Depuis mai 2025, Israël a autorisé une reprise partielle de l’aide via la GHF, mais les distributions sont chaotiques, marquées par des violences. Le Bureau des droits de l’homme de l’ONU rapporte 994 morts près des sites de distribution depuis mai, souvent lors de bousculades ou d’attaques. « Ces scènes de désespoir organisé sont une insulte à la dignité humaine », a dénoncé MSF le 7 août 2025. Les humanitaires contestent également les chiffres du Cogat, arguant que les camions sont souvent à moitié pleins ou contiennent des produits non prioritaires, comme des biens commerciaux plutôt que des denrées vitales.
Une crise aux répercussions internationales
Cette polémique dépasse le cadre humanitaire pour toucher des enjeux géopolitiques. António Guterres a qualifié la famine de « catastrophe d’origine humaine, une condamnation morale pour l’humanité », appelant à un cessez-le-feu, à la libération des 49 otages restants (dont 27 présumés morts) et à un accès humanitaire total. Cette déclaration a ulcéré Israël, qui accuse l’ONU de relayer la « propagande du Hamas » et d’orchestrer une campagne antisémite. Les États-Unis, sous l’administration Trump, ont soutenu Israël, qualifiant le rapport de l’IPC d’« opération de propagande » et critiquant la CPI. En revanche, l’Union européenne, par la voix de la commissaire Hadja Lahbib, a appelé à une réponse plus ferme, tandis qu’Emmanuel Macron a dénoncé comme un « crime » les frappes sur des hôpitaux, comme celle sur l’hôpital Nasser le 25 août 2025, qui a tué 15 personnes, dont des journalistes.
Une impasse humanitaire et politique
La menace israélienne de couper les financements de l’IPC, un organisme respecté pour son travail au Yémen, au Soudan et en Somalie, risque de fragiliser davantage les efforts humanitaires mondiaux. Les données de l’IPC, basées sur des enquêtes rigoureuses malgré les obstacles d’accès, sont corroborées par des rapports indépendants, comme celui de l’UNICEF, qui estime que 132 000 enfants pourraient mourir de malnutrition d’ici juin 2026 sans intervention massive. La destruction systématique des infrastructures alimentaires, couplée aux restrictions sur l’aide, place Israël sous le feu des critiques pour violation du droit international humanitaire, qui interdit l’utilisation de la famine comme arme.
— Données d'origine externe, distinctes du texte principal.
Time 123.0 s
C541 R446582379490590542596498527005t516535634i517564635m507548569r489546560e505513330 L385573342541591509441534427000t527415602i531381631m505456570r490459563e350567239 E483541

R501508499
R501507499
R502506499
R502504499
La demande israélienne de retrait du rapport de l’IPC, assortie de menaces financières, illustre une volonté de contrôler le narratif autour de la crise à Gaza. Alors que les preuves d’une famine s’accumulent, confirmées par des experts indépendants, cette polémique entrave les efforts pour un cessez-le-feu et une aide d’urgence. Gaza, où des enfants meurent chaque jour de faim dans l’indifférence, risque de devenir le symbole d’un échec moral collectif. Sans une levée immédiate du blocus et une action concertée, la tragédie s’aggravera, marquant une tache indélébile sur la conscience internationale.